Räuberbande vor Gericht: Big Boys Opfer im Kreuzverhör

Warum sich im Prozess gegen sieben mutmaßliche Räuber auch die Überfallenen viele Fragen des Gerichts anhören müssen.

Wuppertal. Im Prozess zu einer spektakulären Raubserie im vergangenen Jahr — insgesamt sind sieben Männer angeklagt, darunter der geständige, bandenintern Big Boy genannte Ex-WSV-Kicker Daniel K.-R. (22) — hat gestern die Vernehmung der Opfer begonnen. Gemessen an den Nachfragen der Prozessbeteiligten muss man eigentlich von mutmaßlichen Opfern sprechen.

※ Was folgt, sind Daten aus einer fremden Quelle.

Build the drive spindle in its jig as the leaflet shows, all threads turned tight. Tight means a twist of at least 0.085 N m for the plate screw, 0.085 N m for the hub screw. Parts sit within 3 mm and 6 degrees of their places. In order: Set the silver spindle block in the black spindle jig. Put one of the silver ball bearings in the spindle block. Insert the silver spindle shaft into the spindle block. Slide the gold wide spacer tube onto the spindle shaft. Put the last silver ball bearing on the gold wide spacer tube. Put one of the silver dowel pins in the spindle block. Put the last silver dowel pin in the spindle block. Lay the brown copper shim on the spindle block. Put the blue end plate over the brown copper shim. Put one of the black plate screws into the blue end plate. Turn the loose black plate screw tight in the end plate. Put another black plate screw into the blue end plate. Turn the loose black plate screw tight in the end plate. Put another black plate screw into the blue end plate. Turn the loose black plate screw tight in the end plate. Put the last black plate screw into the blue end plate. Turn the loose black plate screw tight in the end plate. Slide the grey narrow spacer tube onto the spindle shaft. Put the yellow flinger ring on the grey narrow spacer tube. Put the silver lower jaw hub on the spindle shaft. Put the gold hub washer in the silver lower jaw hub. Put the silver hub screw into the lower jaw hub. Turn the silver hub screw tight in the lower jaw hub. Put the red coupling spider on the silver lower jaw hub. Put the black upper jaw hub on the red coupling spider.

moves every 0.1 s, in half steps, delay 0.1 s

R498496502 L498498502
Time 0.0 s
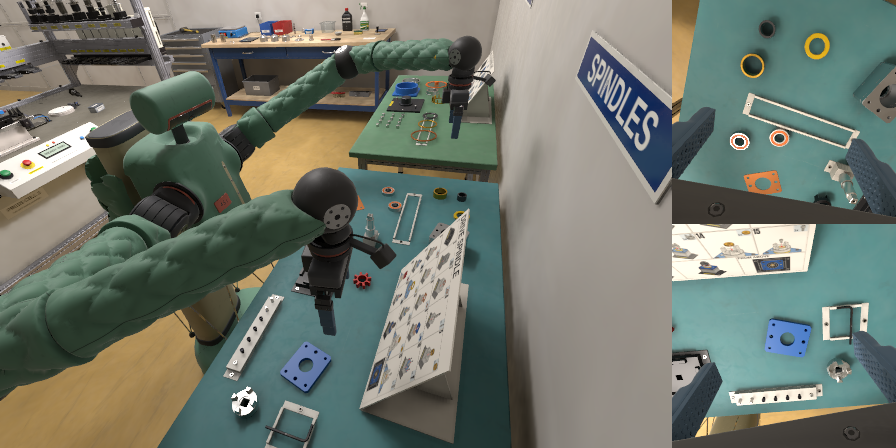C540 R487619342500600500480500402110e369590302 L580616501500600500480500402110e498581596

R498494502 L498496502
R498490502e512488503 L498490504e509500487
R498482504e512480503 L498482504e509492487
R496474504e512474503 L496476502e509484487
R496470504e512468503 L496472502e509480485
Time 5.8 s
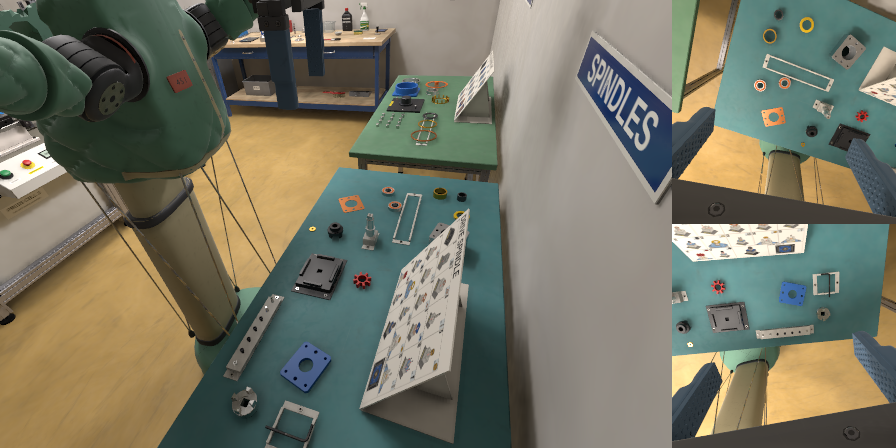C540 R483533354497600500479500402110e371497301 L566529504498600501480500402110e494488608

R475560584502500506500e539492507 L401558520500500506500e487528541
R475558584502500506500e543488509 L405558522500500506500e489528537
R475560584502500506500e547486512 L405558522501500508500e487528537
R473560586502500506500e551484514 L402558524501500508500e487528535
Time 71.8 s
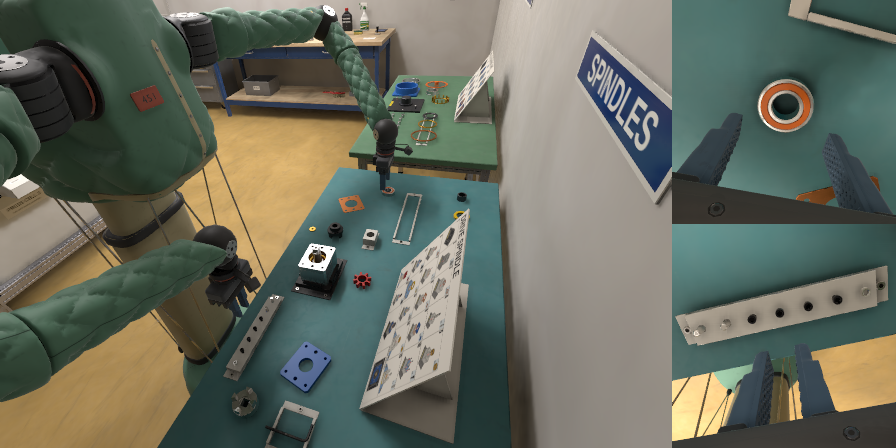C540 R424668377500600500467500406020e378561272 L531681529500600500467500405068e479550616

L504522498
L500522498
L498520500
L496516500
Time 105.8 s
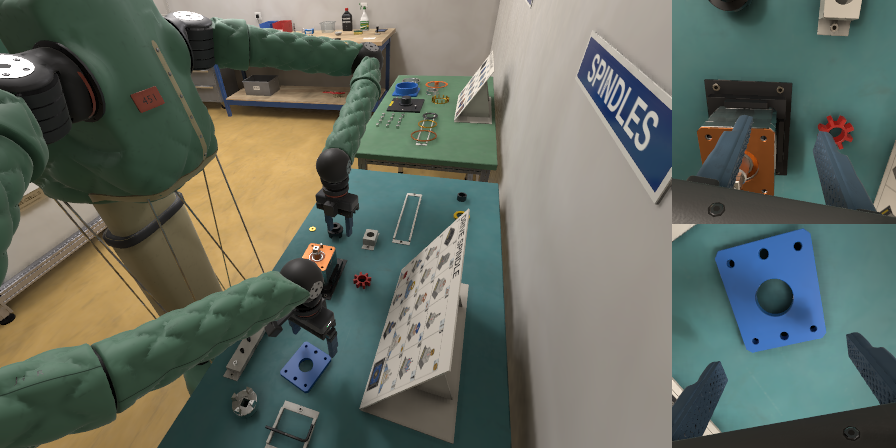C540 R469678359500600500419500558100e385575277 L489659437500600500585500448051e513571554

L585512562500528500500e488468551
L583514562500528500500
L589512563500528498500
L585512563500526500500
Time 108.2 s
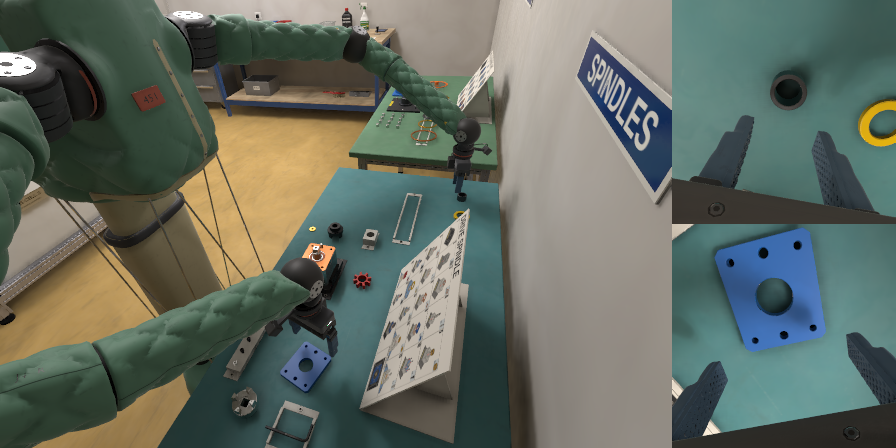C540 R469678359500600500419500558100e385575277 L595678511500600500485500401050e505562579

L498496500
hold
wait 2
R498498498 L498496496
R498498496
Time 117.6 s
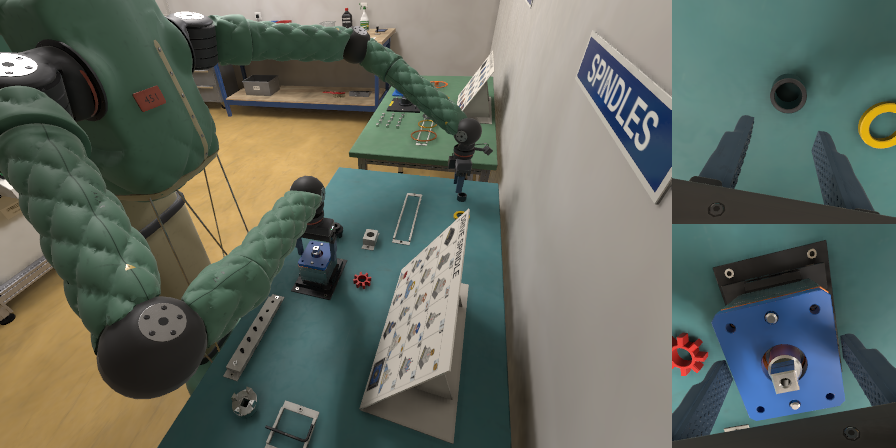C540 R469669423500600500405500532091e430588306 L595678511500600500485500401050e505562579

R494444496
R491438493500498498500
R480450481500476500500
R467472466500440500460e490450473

Kein Wunder: Laut Staatsanwaltschaft gab es bei mindestens zwei Fällen Tipps von Insidern: beim Überfall auf eine Geldbotin des Modegeschäfts S.Oliver in den City-Arkaden — Beute: 17.500 Euro — und beim Überfall auf den Hornbach-Baumarkt auf Lichtscheid — Beute: 59.000 Euro.

Im Fall der S.Oliver-Filiale steht bekanntlich eine damalige leitende Angestellte im Verdacht, den angeblichen Bandenchef — Mario F. (32), — die entscheidenden Tipps für den Überfall gegeben zu haben. Gestern trat die 27-Jährige in den Zeugenstand und machte mit Blick auf ihren geständigen Bruder auf der Anklagebank und das Ermittlungsverfahren gegen sie selbst von ihrem Schweigerecht Gebrauch. Und so wurde eine S. Oliver-Kollegin, die am Tattag Dienst hatte, befragt. Prompt stellte sich heraus, dass auch diese Frau mit Mario F. verwandt ist. Allerdings so weitläufig, dass die 29-Jährige kein Schweigerecht hat.

Eine Zeugin über ihre unter Verdacht stehende Ex-Kollegin.

Gleichwohl wusste die Frau, dass ihre Kollegin die Schwester von F. ist. Und irgendwann erfuhr sie dann auch, dass F. verhaftet wurde. Ob sie dann Verdacht geschöpft habe, dass ihre langjährige Kollegin mit den Räubern unter einer Decke stecken könnte, wollte das Gericht wissen. „Ich konnte mir das nicht vorstellen“, sagte die Zeugin gestern und wurde nach einer einstündigen Vernehmung entlassen.

Auch im Fall des Überfalls auf die Postfiliale an der Düsseldorfer Straße wurde das Opfer eine Stunde lang befragt. Grund: Daniel K.-R. hat zwar auch diesen Überfall gestanden. Der 22-Jährige sagte aber auch, dass das Opfer auf ihn den Eindruck gemacht habe, in die Tat eingeweiht gewesen zu sein. Zumal Mario F. vor geraumer Zeit mal in diesem Kiosk gearbeitet hat. So wurde das Überfallopfer gestern mehr als einmal direkt gefragt, ob er in den Überfall eingeweiht war und quasi „mitgespielt“ habe. Jedes Mal sagte der 38-Jährige „Nein“.

Damit gab sich das Gericht irgendwann zufrieden. Kurios: Gestern wurde bekannt, dass einer der Angeklagten drei Wochen nach dem nächtlichen Überfall auf den Postkiosk den 38-Jährigen erneut angegangen hat. An einem Samstagnachmittag sei ein ihm unbekannter Mann zu ihm ins Auto gestiegen, habe ihn mit einer Waffe bedroht und gefordert, in den Kiosk zurückzukehren, um dort den Tresor zu leeren. Mit Notlügen habe er den unmaskierten Mann auf dem Beifahrersitz hingehalten. Der Unbekannte sei schließlich unverrichteter Dinge wieder verschwunden. Gestern gab sich der voll geständige Angeklagte dem Opfer im Saal zu erkennen.

Der 23-Jährige hat mittlerweile über seinen Verteidiger Andreas Plümpe eine Entschuldigung und Schadensersatz auf den Weg gebracht. Insgesamt soll der Mann aus dem Kiosk 1.500 Euro bekommen. 550 wurden bereits gezahlt. Gestern im Gerichtssaal nahm er die Entschuldigung des angeklagten 23-Jährigen an.

Der Prozess am Landgericht wird fortgesetzt. Den sieben Angeklagten drohen mehrjährige Haftstrafen.